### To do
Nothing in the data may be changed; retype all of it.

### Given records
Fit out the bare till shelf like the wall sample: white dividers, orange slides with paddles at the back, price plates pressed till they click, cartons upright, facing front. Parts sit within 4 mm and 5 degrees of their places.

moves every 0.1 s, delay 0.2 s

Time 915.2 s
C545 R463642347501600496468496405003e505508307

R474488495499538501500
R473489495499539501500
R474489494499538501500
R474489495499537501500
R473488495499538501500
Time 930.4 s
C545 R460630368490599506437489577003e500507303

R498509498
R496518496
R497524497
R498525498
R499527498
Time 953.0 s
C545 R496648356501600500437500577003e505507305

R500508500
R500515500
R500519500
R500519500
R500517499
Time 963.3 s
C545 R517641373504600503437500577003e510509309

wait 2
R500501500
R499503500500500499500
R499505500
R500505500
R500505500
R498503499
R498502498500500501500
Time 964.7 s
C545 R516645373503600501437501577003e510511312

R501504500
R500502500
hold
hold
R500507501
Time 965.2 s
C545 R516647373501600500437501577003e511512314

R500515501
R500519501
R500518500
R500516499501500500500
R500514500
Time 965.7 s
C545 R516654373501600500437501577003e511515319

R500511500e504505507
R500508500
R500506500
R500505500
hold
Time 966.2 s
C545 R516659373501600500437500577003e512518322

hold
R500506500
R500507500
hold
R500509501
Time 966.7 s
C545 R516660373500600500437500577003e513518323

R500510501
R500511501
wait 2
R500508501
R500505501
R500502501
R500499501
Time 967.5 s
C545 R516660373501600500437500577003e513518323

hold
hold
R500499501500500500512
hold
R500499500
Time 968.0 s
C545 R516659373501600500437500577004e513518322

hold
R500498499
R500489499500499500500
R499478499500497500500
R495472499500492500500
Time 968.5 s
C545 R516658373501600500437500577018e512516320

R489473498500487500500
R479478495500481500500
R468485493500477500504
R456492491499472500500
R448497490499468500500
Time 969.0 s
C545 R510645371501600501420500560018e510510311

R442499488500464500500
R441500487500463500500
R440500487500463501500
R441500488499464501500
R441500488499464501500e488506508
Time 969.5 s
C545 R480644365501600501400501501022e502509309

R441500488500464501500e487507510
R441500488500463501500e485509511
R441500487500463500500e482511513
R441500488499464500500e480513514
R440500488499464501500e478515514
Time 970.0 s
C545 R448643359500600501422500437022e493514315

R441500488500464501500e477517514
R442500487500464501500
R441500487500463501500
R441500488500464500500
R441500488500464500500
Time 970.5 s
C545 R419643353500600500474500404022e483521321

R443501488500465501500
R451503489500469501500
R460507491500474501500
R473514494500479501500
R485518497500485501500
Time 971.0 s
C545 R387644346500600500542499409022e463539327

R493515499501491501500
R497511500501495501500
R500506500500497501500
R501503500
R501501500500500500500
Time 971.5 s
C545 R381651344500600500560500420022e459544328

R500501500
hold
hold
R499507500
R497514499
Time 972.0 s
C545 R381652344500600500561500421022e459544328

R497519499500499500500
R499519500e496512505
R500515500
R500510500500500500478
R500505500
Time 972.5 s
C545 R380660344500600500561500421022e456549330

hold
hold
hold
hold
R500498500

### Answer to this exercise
Fit out the bare till shelf like the wall sample: white dividers, orange slides with paddles at the back, price plates pressed till they click, cartons upright, facing front. Parts sit within 4 mm and 5 degrees of their places.

moves every 0.1 s, delay 0.2 s

Time 915.2 s
C545 R463642347501600496468496405003e505508307

R474488495499538501500
R473489495499539501500
R474489494499538501500
R474489495499537501500
R473488495499538501500
Time 930.4 s
C545 R460630368490599506437489577003e500507303

R498509498
R496518496
R497524497
R498525498
R499527498
Time 953.0 s
C545 R496648356501600500437500577003e505507305

R500508500
R500515500
R500519500
R500519500
R500517499
Time 963.3 s
C545 R517641373504600503437500577003e510509309

wait 2
R500501500
R499503500500500499500
R499505500
R500505500
R500505500
R498503499
R498502498500500501500
Time 964.7 s
C545 R516645373503600501437501577003e510511312

R501504500
R500502500
hold
hold
R500507501
Time 965.2 s
C545 R516647373501600500437501577003e511512314

R500515501
R500519501
R500518500
R500516499501500500500
R500514500
Time 965.7 s
C545 R516654373501600500437501577003e511515319

R500511500e504505507
R500508500
R500506500
R500505500
hold
Time 966.2 s
C545 R516659373501600500437500577003e512518322

hold
R500506500
R500507500
hold
R500509501
Time 966.7 s
C545 R516660373500600500437500577003e513518323

R500510501
R500511501
wait 2
R500508501
R500505501
R500502501
R500499501
Time 967.5 s
C545 R516660373501600500437500577003e513518323

hold
hold
R500499501500500500512
hold
R500499500
Time 968.0 s
C545 R516659373501600500437500577004e513518322

hold
R500498499
R500489499500499500500
R499478499500497500500
R495472499500492500500
Time 968.5 s
C545 R516658373501600500437500577018e512516320

R489473498500487500500
R479478495500481500500
R468485493500477500504
R456492491499472500500
R448497490499468500500
Time 969.0 s
C545 R510645371501600501420500560018e510510311

R442499488500464500500
R441500487500463500500
R440500487500463501500
R441500488499464501500
R441500488499464501500e488506508
Time 969.5 s
C545 R480644365501600501400501501022e502509309

R441500488500464501500e487507510
R441500488500463501500e485509511
R441500487500463500500e482511513
R441500488499464500500e480513514
R440500488499464501500e478515514
Time 970.0 s
C545 R448643359500600501422500437022e493514315

R441500488500464501500e477517514
R442500487500464501500
R441500487500463501500
R441500488500464500500
R441500488500464500500
Time 970.5 s
C545 R419643353500600500474500404022e483521321

R443501488500465501500
R451503489500469501500
R460507491500474501500
R473514494500479501500
R485518497500485501500
Time 971.0 s
C545 R387644346500600500542499409022e463539327

R493515499501491501500
R497511500501495501500
R500506500500497501500
R501503500
R501501500500500500500
Time 971.5 s
C545 R381651344500600500560500420022e459544328

R500501500
hold
hold
R499507500
R497514499
Time 972.0 s
C545 R381652344500600500561500421022e459544328

R497519499500499500500
R499519500e496512505
R500515500
R500510500500500500478
R500505500
Time 972.5 s
C545 R380660344500600500561500421022e456549330

hold
hold
hold
hold
R500498500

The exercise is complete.